CNBC Pushes Corporate Signaling as Companies Run Away From SCOTUS Abortion Issue – Opinion

The financial networks seem confused by the reason companies might not want to raise a topic as controversial as abortion.

The corporate landscape is a complex one. I find it difficult to understand why companies would be willing to get involved in social issues, even though this might seem like logical. This not only puts you at risk of losing customers but also causes other businesses to suffer.

This week — so far, at least — it appears that most corporations have wisely decided to remain taciturn about the flare-up regarding the Supreme Court being poised to repeal Roe v. Wade. Before you go all praise-worthy, the truth is there’s still a significant example of this type of corporate error in the news. Add in the fact that abortion is a highly unstable topic, and the task becomes easier to determine which company has the guts to set off the fire alarm from its public relations section.

CNBC seems to be baffled that Wall Street has remained silent until this point. Two of their writers, Melissa Repko and Lauren Feiner, were confounded that there was little to be heard from the business sector, and they were intent on finding…something.

It’s not surprising that Disney has been quiet on this matter.
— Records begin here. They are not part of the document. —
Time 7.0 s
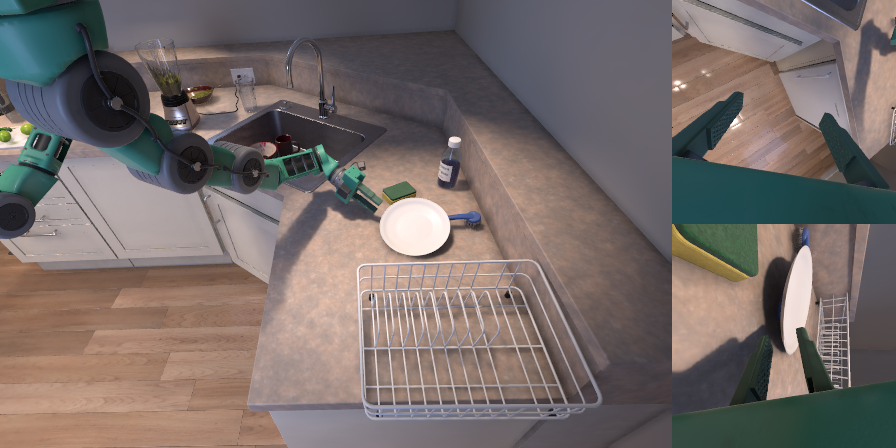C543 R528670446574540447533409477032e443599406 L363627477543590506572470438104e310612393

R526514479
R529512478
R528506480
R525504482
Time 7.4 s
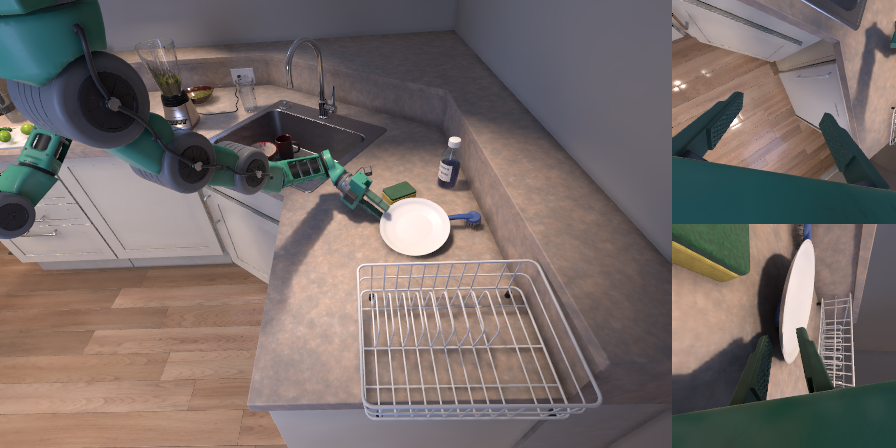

This is a surprising revelation for any reporter in business, and it’s even more so to a layman. It is quite obvious that boardrooms are silent on the matter, but these journalists were not. They tried to generate commentary.

The companies were reluctantly to respond to a draft Supreme Court decision, which would invalidate abortion rights. Several companies including Disney, American Airlines, and Walmart have not yet issued statements or responded to CNBC’s requests for comment.

Get in touch ‘You Don’t Say?’ gif —> here.

Even US Chamber of Commerce and trade associations had very little to share. Many corporate spokespersons have been retreating from the topic of abortion because there are no positive outcomes. No matter what tepid a company’s position might be on any side of this issue, it will face a lot of backlash from others. Ask yourself, what commercial benefits could be achieved? 

The writers did find someone to give a serious reading of the subject.

“There is no upside in speaking out alone on this. So that is why they need to work collectively,” said Jeffrey Sonnenfeld, professor and senior associate dean of the Yale School of Management. “Nobody wants to have 40% of the country mad at them.”   

Disney is a great example of how businesses can address social problems such as these. It is best to ignore responding. It was costly for Disney to engage in the discussion about Florida’s recent parental rights law. There was no sound reason for Disney to pick a side with a bill that had no bearing on its operations, as it concerned merely the standards set inside of classrooms and granting parents more access to the child’s curriculum.

Disney took on an antagonistic role by succumbing to loud cranks and biased media, was faced with a backlash and polls showed a growing discontent among customers. The stock price has also seen new lows. This was followed by the decision of the state legislature to withdraw the exclusive provisions, which the company enjoyed for many decades. 

It was not necessary for Disney to issue any statement. Given the urgency of the abortion debate, it is not necessary for a company or organization to issue an official statement. CNBC’s editorial team is dismayed by this. 

They used five other staffers to call around to as many companies, looking to draw out a comment, getting only some wan PR comments from Yelp, and one company taking a firm stand of opposition – it was from a dating app.

Apart from this CNBC interrogation, Levi Strauss & Co. In fact, has come out strongly against. Watch this space to see if any negative consequences arise. The company made the move to demonstrate that they don’t believe non-birthing persons, and an equal segment of women, should buy blue jeans. 

Many companies have been caught in this trap over the past few years. It is absurd to believe that only a small number of social media users who complain about problems represent public opinion. For a lot of companies, the people who complain loudest are not your customers. Companies have learned this over the years.

AP Photo/Charles Rex Arbogast

Target, the NFL, Gillette – and numerous others all the way up to current day Disney – have experienced adverse marketplace blowback following bold announcements about social issues. People who want to pressure companies into supporting a cause they believe in are selling it. These people convince corporations to act, but then they fail support that company when a portion of dedicated customers is driven off. 

The same pattern has been in place for many years. Possibly we are seeing a sense of dawning coming over the corporate boardrooms and the PR departments that the best thing for them to do is also about the easiest – just don’t say anything, and you will be far better off in the end.